The New Necessities: Less is More

The following is a guest post from personal-finance expert Peter Dunn. He realized that he wanted to deal with money when he was in his sixth-grade math class. The teacher gave the class a stock-market project, and Pete was hooked. Pete hosts a popular radio show, “Skills Your Dad Never Taught You,” on WXNT Indianapolis (News Talk 1430) and appears regularly on FOX News and “Studio B with Shepard Smith.” Pete currently lives in Carmel, Indiana with his wife, Sarah, and his daughter, Olivia.  Pete’s second book, 60 Days to Change: A Daily How-To Guide with Actionable Tips for Improving Your Financial Life, is available in paperback for $14.95, at

Shelter, utilities, food. For hundreds of years, most people have found these to be necessary expenses and key categories of any budget. They know they must find a way to produce enough income to cover, at a bare minimum, these basics. Yet over time, this group of necessary expenses has continued to grow. And, as you might have guessed, it’s because the word “necessary” is subjective and relative.  This new, behemoth group of expenses is the “New Necessities” and now includes things such as mobile phone service, internet service, and cable or satellite tv. But are your New Necessities—and particularly your New Tech Necessities—keeping you in the red?

Controlling this type of expense is crucial to financial progress. As you hammer out a budget, you don’t necessarily need to scrap that category altogether, though. The most important tip? Make sure your usage matches your subscription plans. In my experience, most people overbuy and underuse these types of subscription plans—whether for mobile phones, internet, or cable/satellite. Here’s how to keep your costs in check: set aside an hour or two and call each one of your service providers to match up your usage with an appropriate plan. Doing this can easily save you hundreds of dollars per year.

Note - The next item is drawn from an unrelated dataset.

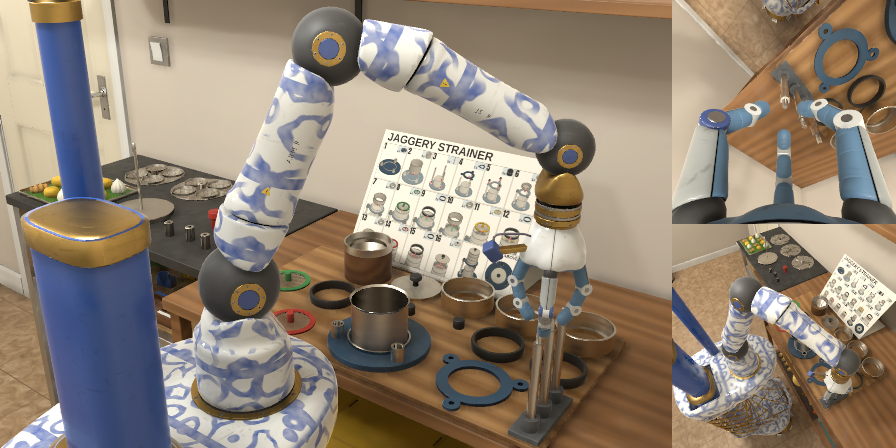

Redefining your New Necessities requires taking a hard look at what you think you need but without which you can still survive and thrive. The fundamental questions to ask as you’re redefining are, “How much do I spend on this? And where can I cut back?” Do you really need the fastest Internet service available? What about those 400 satellite tv channels? You might not think eliminating or scaling back on services could save you that much—but once you start saving with a goal in mind, you’ve got a very powerful motivating force. With what you save by cutting your New Necessities list down to manageable size, you can contribute to your emergency fund, save for a vacation, or even sock away for college funds or retirement. It’s your decision: a year of the Handyman Channel—or a fund to someday start that handyman business you’ve always known you wanted to? Take a good, hard look at your monthly budget—and see where there’s room to save by dialing down.

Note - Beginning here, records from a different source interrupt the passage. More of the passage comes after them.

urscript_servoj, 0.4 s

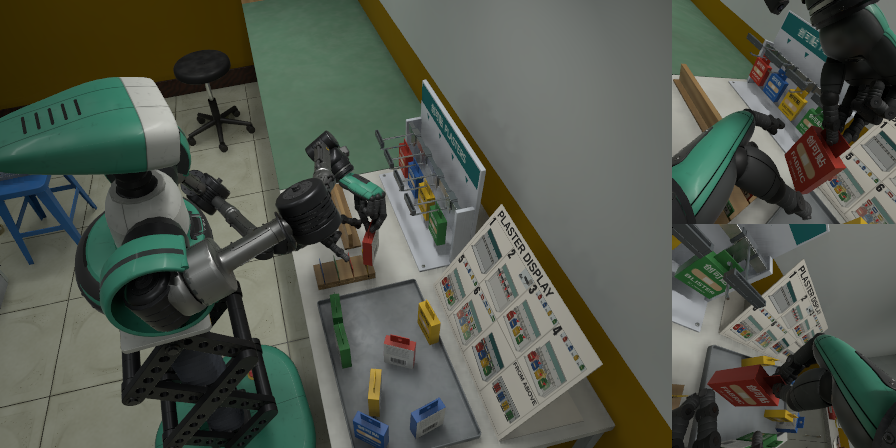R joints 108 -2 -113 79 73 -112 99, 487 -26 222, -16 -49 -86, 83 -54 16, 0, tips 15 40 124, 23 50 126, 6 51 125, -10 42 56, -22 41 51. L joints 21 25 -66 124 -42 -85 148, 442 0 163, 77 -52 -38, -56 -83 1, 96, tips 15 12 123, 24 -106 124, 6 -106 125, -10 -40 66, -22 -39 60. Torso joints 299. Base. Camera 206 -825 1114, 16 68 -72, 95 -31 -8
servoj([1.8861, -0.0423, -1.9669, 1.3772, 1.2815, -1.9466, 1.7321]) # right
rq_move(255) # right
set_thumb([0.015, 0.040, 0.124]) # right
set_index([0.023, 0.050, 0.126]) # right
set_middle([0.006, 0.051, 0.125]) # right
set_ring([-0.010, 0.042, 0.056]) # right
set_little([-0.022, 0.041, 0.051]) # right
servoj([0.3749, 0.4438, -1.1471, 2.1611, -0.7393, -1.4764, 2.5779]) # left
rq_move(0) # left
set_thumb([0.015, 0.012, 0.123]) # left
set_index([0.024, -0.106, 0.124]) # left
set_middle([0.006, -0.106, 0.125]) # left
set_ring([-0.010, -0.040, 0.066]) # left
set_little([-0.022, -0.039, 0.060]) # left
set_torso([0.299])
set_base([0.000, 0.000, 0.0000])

What are your New Necessities? Where could you cut back if you had to—and what would you save for?

2 thoughts on “The New Necessities: Less is More”

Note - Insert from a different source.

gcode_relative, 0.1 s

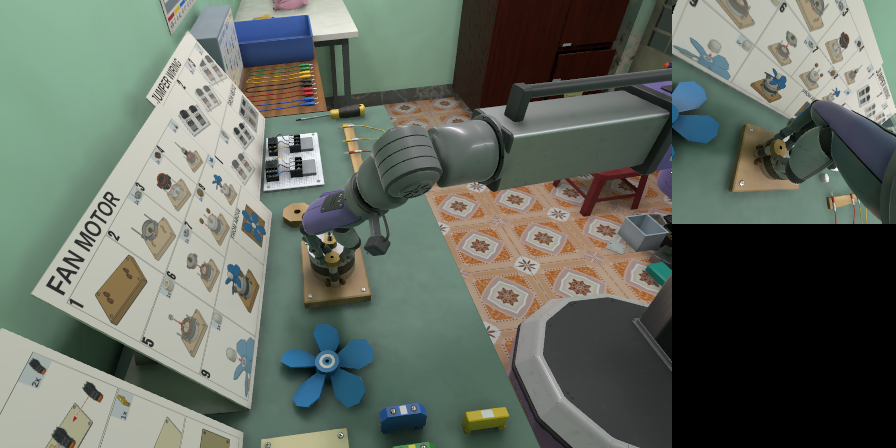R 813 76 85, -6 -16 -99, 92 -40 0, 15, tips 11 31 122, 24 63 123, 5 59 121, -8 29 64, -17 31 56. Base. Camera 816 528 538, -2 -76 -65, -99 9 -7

  1. Very good points! I remember in our early marriage that the only “tech” bill was a $6.00/month phone bill! We still keep it pretty low, in my opinion. We don’t have cable of any kind, use a dial-up internet service for $12/month, have a $26/month landline, and my husband has a $33/month cell phone plan. I don’t have a cell but may get a Trac phone for this. I would like my husband to also switch to a Trac cell to cut these “New Necessities’ even more.

  2. My “tech necessities”:

    1) Utility Power. $25-30/month, mostly for refrigeration.
    2) Cable Modem, $24.95/month.
    3) Prepaid Cellphone, $24-26/month net.

    Of course, on net, these “new” items have supplanted the old POTS line ($20/month) + Slip Account ($20/month) + the post-paid cellphone ($75/month). All told, I’m money way-ahead from ten years ago. I have no other utilities.

    These bills don’t impact me. Its the rent ($600) and health insurance ($250/month, $5K deductible) and taxes which hurt. There aren’t any practical ways to lower either of those.